Подавленный внезапными сомнениями и подозрениями насчет своего приятеля, Самойленко вдруг ослабел и понизил тон.
- Но это невозможно! - сказал он, вспоминая ту ночь, когда Лаевский ночевал у него. - Он так страдает!
- Что ж из этого? Воры и поджигатели тоже страдают!
- Положим даже, что ты прав... - сказал в раздумье Самойленко. - Допустим... Но он молодой человек, на чужой стороне... студент, мы тоже студенты, и кроме нас тут некому оказать ему поддержку.
- Помогать ему делать мерзости только потому, что ты и он в разное время были в университете и оба там ничего не делали! Что за вздор!
- Постой, давай хладнокровно рассудим. Можно будет, полагаю, устроить вот как... - соображал Самойленко, шевеля пальцами. - Я, понимаешь, дам ему деньги, но возьму с него честное, благородное слово, что через неделю же он пришлет Надежде Федоровне на дорогу.
- И он даст тебе честное слово, даже прослезится и сам себе поверит, но цена-то этому слову? Он его не сдержит, и когда через год-два ты встретишь его на Невском под ручку с новой любовью, то он будет оправдываться тем, что его искалечила цивилизация и что он сколок с Рудина. Брось ты его, бога ради! Уйди от грязи и не копайся в ней обеими руками!
Самойленко подумал минуту и сказал решительно:
- Но я всё-таки дам ему денег. Как хочешь. Я не в состоянии отказать человеку на основании одних только предположений.
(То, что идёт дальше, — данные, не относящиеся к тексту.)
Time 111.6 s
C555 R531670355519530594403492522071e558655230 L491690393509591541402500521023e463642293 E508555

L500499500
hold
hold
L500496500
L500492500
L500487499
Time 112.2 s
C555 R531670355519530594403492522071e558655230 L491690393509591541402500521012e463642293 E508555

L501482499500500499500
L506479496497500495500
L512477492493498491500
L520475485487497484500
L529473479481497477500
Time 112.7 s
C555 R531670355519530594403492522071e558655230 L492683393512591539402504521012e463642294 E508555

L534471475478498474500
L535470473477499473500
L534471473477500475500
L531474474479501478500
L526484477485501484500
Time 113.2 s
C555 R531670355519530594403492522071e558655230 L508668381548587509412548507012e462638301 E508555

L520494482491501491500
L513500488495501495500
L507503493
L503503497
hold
- И превосходно. Поцелуйся с ним.
- Так дай же мне сто рублей, - робко попросил Самойленко.
- Не дам.
Наступило молчание. Самойленко совсем ослабел: лицо его приняло виноватое, пристыженное и заискивающее выражение, и как-то странно было видеть это жалкое, детски-сконфуженное лицо у громадного человека с эполетами и орденами.
- Здешний преосвященный объезжает свою епархию не в карете, а верхом на лошади, - сказал дьякон, кладя перо. - Вид его, сидящего на лошадке, до чрезвычайности трогателен. Простота и скромность его преисполнены библейского величия.
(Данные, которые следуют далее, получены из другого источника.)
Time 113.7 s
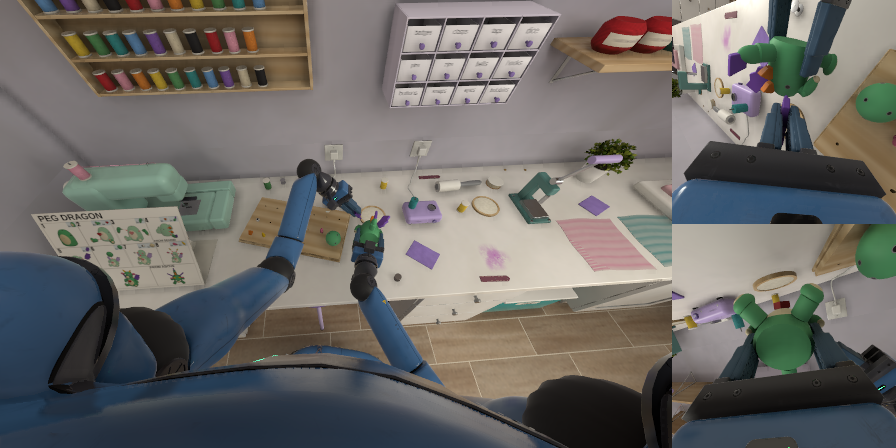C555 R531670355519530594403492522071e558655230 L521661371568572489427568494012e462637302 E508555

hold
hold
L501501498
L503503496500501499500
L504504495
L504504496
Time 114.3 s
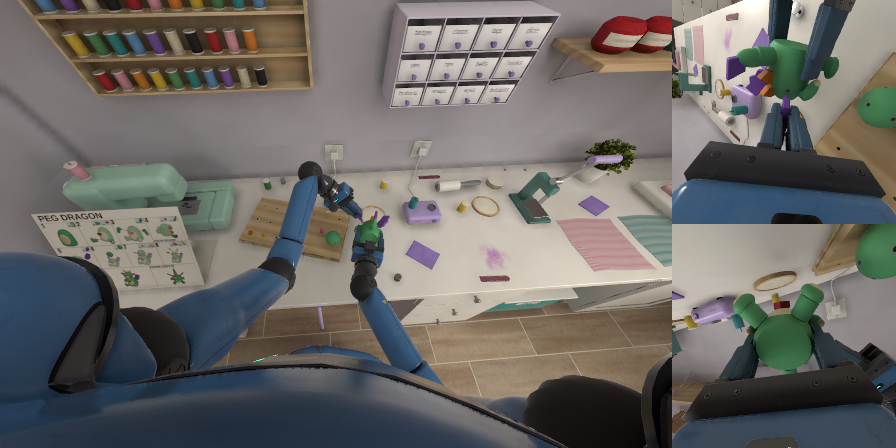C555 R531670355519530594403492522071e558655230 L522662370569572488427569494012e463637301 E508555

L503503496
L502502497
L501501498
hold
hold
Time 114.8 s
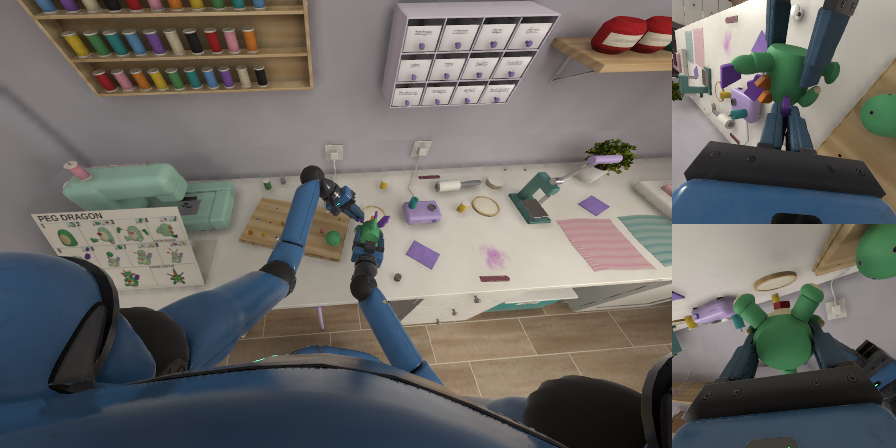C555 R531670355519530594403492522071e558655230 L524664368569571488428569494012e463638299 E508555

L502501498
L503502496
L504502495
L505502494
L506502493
- Он хороший человек? - спросил фон Корен, который рад был переменить разговор.
- А то как же? Если б не был хорошим, то разве его посвятили бы в архиереи?
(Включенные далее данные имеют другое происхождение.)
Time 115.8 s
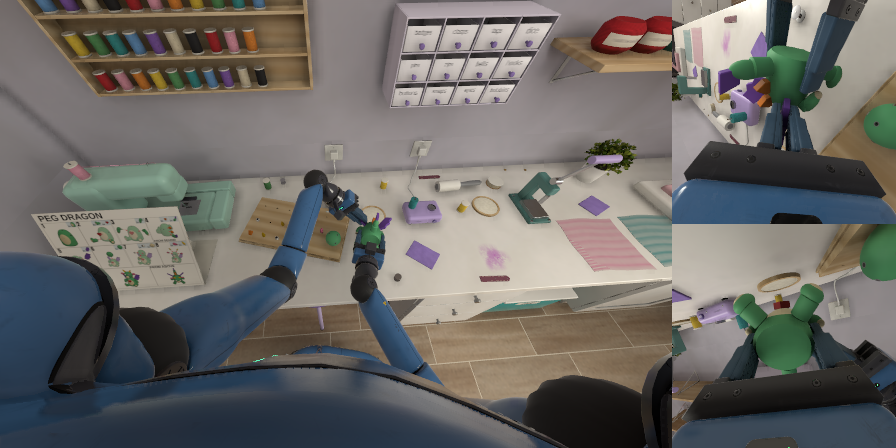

- Между архиереями встречаются очень хорошие и даровитые люди, - сказал фон Корен. - Жаль только, что у многих из них есть слабость - воображать себя государственными мужами. Один занимается обрусением, другой критикует науки. Это не их дело. Они бы лучше почаще в консисторию заглядывали.
- Светский человек не может судить архиереев.
- Почему же, дьякон? Архиерей такой же человек, как и я.
- Такой да не такой, - обиделся дьякон, принимаясь за перо. - Ежели бы вы были такой, то на вас почила бы благодать и вы сами были бы архиереем, а ежели вы не архиерей, то, значит, не такой.
- Не мели, дьякон! - сказал Самойленко с тоской. - Послушай, вот что я придумал, - обратился он к фон Корену. - Ты мне этих ста рублей не давай. Ты у меня до зимы будешь столоваться еще три месяца, так вот дай мне вперед за три месяца.
- Не дам.
Самойленко замигал глазами и побагровел; он машинально потянул к себе книгу с фалангой и посмотрел на нее, потом встал и взялся за шапку. Фон Корену стало жаль его.
- Вот извольте жить и дело делать с такими господами! - сказал зоолог и в негодовании швырнул ногой в угол какую-то бумагу. - Пойми же, что это не доброта, не любовь, а малодушие, распущенность, яд! Что делает разум, то разрушают ваши дряблые, никуда не годные сердца! Когда я гимназистом был болен брюшным тифом, моя тетушка из сострадания обкормила меня маринованными грибами, и я чуть не умер. Пойми ты вместе с тетушкой, что любовь к человеку должна находиться не в сердце, не под ложечкой и не в пояснице, а вот здесь!
Фон Корен хлопнул себя по лбу.
- Возьми! - сказал он и швырнул сторублевую бумажку.
- Напрасно ты сердишься, Коля, - кротко сказал Самойленко, складывая бумажку. - Я тебя отлично понимаю, но... войди в мое положение.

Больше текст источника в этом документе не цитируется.